Over the course of his life, Rogers fathered a total of nine children through his marriages with Grace Arline Wilkins and Dale Evans. While some of his offspring followed his footsteps into the entertainment industry, others pursued quieter lives away from public scrutiny. Here’s an individual glimpse into each of Roy Rogers’ children:

Cheryl Rogers: Adopted in 1941 with his second wife, Grace Arline Wilkins, from Hope Cottage in Texas. Cheryl grew up in the presence of her father’s beloved horse Trigger and appeared in several of his films during her childhood, including Meet Roy Rogers and Trail of Robin Hood.

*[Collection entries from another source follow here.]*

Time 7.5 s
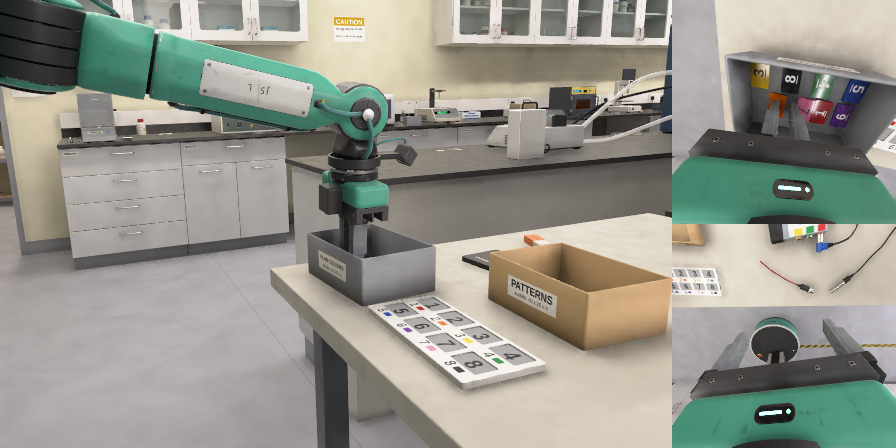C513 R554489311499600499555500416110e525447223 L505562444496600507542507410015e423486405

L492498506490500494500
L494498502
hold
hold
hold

Linda Lou Rogers: Born two years after Cheryl’s adoption to Grace. Linda married Gary Johnson, a minister, and the couple shared over four decades together until his passing in 2008. Linda now resides in California, surrounded by their children and grandchildren.

Roy Rogers Jr. (Dusty): The only biological son of Roy Rogers, born shortly before Grace’s untimely death due to childbirth complications. Dusty made childhood appearances on The Roy Rogers Show and later managed his father’s career. He also performed with the Sons of the Pioneers and formed his band, Roy Rogers Jr. and the High Riders.

Robin Elizabeth Rogers: The only child born to Dale Evans and Roy Rogers, Robin tragically passed away before her second birthday due to complications from the mumps. In her memory, Dale authored the book Angel Unaware.

Dodie Rogers: Adopted at seven months old, Dodie, of Native American heritage, married Jon Patterson, a NASA employee, and they welcomed a daughter named Kristin. Dodie now enjoys her role as a grandmother.

Mimi Rogers: Born Marion Fleming in Edinburgh, Scotland, Mimi was discovered by Roy and Dale in a children’s home due to her exceptional singing talents. She became a cherished member of their family, marrying Dan, a Marine Corps member, with whom she had three children before his passing. Mimi is now a grandmother herself.

Debbie Rogers: Adopted during the Korean War after becoming orphaned, Debbie tragically died at the age of 12 in a bus accident in Los Angeles while traveling with other children from her church.

Sandy Rogers: Adopted following Robin’s passing, John David “Sandy” Rogers later joined the U.S. Army but sadly passed away at age 18 in a choking incident at a military hospital in Germany.

Tom Fox: Dale’s biological son from her previous marriage, Tom was raised by Roy and Dale. He pursued a career as a school teacher and music minister before his passing in 2012.

The saga of Roy Rogers and Dale Evans’ family is marked by a tapestry of happiness, sorrow, and love, emblematic of their enduring family values and profound legacy.